Scientific classification
- Domain: Eukaryota
- Kingdom: Animalia
- Phylum: Arthropoda
- Class: Insecta
- Order: Hymenoptera
- Family: Megachilidae
- Genus: Megachile
- Species: M. rubi
- Binomial name: Megachile rubi Mitchell, 1924

= Megachile rubi =

- Genus: Megachile
- Species: rubi
- Authority: Mitchell, 1924
- Conservation status: G3

Species of bee

Megachile rubi is a species of leaf cutting bee in the family Megachilidae, found in the eastern United States.
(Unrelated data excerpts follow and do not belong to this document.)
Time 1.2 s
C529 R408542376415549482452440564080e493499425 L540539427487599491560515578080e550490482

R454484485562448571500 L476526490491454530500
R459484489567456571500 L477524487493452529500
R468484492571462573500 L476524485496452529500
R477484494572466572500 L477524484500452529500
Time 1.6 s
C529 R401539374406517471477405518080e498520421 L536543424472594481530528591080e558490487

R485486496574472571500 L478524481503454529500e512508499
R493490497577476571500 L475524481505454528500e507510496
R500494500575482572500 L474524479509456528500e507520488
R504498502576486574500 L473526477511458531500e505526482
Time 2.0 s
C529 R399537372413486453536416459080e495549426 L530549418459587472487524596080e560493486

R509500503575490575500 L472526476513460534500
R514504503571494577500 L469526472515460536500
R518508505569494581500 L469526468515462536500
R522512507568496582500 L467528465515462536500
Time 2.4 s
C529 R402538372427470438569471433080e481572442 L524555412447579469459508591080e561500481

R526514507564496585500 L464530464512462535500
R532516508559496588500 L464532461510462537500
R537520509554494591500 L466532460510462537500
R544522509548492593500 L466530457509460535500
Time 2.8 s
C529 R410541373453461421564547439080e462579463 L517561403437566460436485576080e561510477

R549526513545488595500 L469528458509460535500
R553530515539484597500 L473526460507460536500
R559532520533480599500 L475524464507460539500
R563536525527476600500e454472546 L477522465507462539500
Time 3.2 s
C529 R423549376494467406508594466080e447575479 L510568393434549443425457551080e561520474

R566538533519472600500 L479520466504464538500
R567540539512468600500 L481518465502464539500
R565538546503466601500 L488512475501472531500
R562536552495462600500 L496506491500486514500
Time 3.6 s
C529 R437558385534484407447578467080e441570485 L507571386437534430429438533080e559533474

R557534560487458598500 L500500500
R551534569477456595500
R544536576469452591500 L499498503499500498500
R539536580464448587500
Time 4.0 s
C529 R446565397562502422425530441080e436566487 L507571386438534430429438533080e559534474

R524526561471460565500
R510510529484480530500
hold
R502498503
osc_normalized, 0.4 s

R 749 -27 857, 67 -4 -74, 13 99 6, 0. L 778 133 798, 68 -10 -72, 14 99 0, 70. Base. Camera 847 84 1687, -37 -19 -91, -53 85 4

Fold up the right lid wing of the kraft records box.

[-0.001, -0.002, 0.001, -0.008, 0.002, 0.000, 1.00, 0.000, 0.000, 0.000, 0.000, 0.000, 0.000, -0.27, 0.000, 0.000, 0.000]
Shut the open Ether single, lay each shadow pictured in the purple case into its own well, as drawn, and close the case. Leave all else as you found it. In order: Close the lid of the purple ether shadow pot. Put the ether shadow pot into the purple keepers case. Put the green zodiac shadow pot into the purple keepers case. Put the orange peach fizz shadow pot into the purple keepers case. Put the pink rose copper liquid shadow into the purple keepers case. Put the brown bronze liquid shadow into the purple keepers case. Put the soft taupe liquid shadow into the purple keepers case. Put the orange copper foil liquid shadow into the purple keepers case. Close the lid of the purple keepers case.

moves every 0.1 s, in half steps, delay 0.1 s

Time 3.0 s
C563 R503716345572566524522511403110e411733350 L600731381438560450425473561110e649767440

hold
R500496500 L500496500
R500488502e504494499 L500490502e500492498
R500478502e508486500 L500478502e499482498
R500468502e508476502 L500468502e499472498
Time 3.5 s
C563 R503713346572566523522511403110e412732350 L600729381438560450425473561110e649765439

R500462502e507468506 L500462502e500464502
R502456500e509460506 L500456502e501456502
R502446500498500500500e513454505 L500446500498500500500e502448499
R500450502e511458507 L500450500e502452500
First described by Mitchell in 1924, it is placed in the subgenus Xeromegachile, members of which are most often found in sandy areas and have distinct preferences in the petals and leaves they use in their nests.

==Description==
Females can be distinguished from related species by the fact that the 6th tergite (dorsal abdominal plate) has short, flattened downy hairs with no erect or semi-erect hairs. Males are distinguished by the 7th tergite being tipped with a spiny protuberance.

==Distribution and habitat==
Megachile rubi is native to the eastern part of the United States, its range extending from North Carolina to Florida. These bees are usually found in dry habitats such as sand dunes and areas of sandy scrub.

==Behaviour==
M. rubi is a solitary bee species and nests in holes in the ground. Holes are excavated by the female at an angle of 20° to 45° from the horizontal and then level out underground. A small spoil heap of sandy material is thrown up near the entrance. The female constructs one or more cells in the burrow. Each cell is lined with pieces of cut leaf, the sweet birch (Betula lenta) being used in some instances. Each cell has 2 to 6 rounded base pieces, 8 to 14 rectangular side pieces forming several layers round the perimeter, and 2 to 6 rounded cap pieces. Each leaf portion is carefully cut and in the case of the side pieces, the portions forming the inner layers are smaller than the outer ones. The leaf-lined cell is two-thirds filled with a pollen and nectar mix and an egg is laid at one side before the cap is placed in position. In multi-cell nests, the next cell adjoins the previous one, end to end. Blister beetles (Lytta sp.) sometimes lay their eggs in the cell as parasites. When the last cell is capped and the nest is complete, the female drags sandy soil back into the burrow from the spoil heap, plugging the entrance.